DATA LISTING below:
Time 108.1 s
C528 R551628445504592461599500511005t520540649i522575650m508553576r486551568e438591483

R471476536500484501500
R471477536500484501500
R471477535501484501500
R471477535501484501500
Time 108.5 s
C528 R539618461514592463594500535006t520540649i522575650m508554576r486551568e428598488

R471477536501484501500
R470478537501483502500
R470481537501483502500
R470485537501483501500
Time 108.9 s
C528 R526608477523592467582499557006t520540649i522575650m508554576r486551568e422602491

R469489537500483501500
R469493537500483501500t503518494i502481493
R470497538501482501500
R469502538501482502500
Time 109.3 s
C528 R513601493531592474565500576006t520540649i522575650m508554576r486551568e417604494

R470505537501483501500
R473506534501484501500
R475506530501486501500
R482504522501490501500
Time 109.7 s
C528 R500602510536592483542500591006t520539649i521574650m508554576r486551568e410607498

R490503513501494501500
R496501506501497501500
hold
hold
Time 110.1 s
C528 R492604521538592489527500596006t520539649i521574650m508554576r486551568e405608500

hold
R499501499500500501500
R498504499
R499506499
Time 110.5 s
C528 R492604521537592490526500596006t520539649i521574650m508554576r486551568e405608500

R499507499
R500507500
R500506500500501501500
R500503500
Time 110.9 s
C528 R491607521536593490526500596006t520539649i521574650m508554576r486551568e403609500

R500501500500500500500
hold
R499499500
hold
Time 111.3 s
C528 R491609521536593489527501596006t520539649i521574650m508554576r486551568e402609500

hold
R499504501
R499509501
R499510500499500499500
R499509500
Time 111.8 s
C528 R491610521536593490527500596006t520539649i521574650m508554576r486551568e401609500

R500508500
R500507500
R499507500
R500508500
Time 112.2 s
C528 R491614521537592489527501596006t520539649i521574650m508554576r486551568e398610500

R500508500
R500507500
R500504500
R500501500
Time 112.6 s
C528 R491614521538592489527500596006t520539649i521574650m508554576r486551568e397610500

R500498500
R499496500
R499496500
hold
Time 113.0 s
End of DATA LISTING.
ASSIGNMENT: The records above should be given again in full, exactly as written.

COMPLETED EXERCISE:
Time 108.1 s
C528 R551628445504592461599500511005t520540649i522575650m508553576r486551568e438591483

R471476536500484501500
R471477536500484501500
R471477535501484501500
R471477535501484501500
Time 108.5 s
C528 R539618461514592463594500535006t520540649i522575650m508554576r486551568e428598488

R471477536501484501500
R470478537501483502500
R470481537501483502500
R470485537501483501500
Time 108.9 s
C528 R526608477523592467582499557006t520540649i522575650m508554576r486551568e422602491

R469489537500483501500
R469493537500483501500t503518494i502481493
R470497538501482501500
R469502538501482502500
Time 109.3 s
C528 R513601493531592474565500576006t520540649i522575650m508554576r486551568e417604494

R470505537501483501500
R473506534501484501500
R475506530501486501500
R482504522501490501500
Time 109.7 s
C528 R500602510536592483542500591006t520539649i521574650m508554576r486551568e410607498

R490503513501494501500
R496501506501497501500
hold
hold
Time 110.1 s
C528 R492604521538592489527500596006t520539649i521574650m508554576r486551568e405608500

hold
R499501499500500501500
R498504499
R499506499
Time 110.5 s
C528 R492604521537592490526500596006t520539649i521574650m508554576r486551568e405608500

R499507499
R500507500
R500506500500501501500
R500503500
Time 110.9 s
C528 R491607521536593490526500596006t520539649i521574650m508554576r486551568e403609500

R500501500500500500500
hold
R499499500
hold
Time 111.3 s
C528 R491609521536593489527501596006t520539649i521574650m508554576r486551568e402609500

hold
R499504501
R499509501
R499510500499500499500
R499509500
Time 111.8 s
C528 R491610521536593490527500596006t520539649i521574650m508554576r486551568e401609500

R500508500
R500507500
R499507500
R500508500
Time 112.2 s
C528 R491614521537592489527501596006t520539649i521574650m508554576r486551568e398610500

R500508500
R500507500
R500504500
R500501500
Time 112.6 s
C528 R491614521538592489527500596006t520539649i521574650m508554576r486551568e397610500

R500498500
R499496500
R499496500
hold
Time 113.0 s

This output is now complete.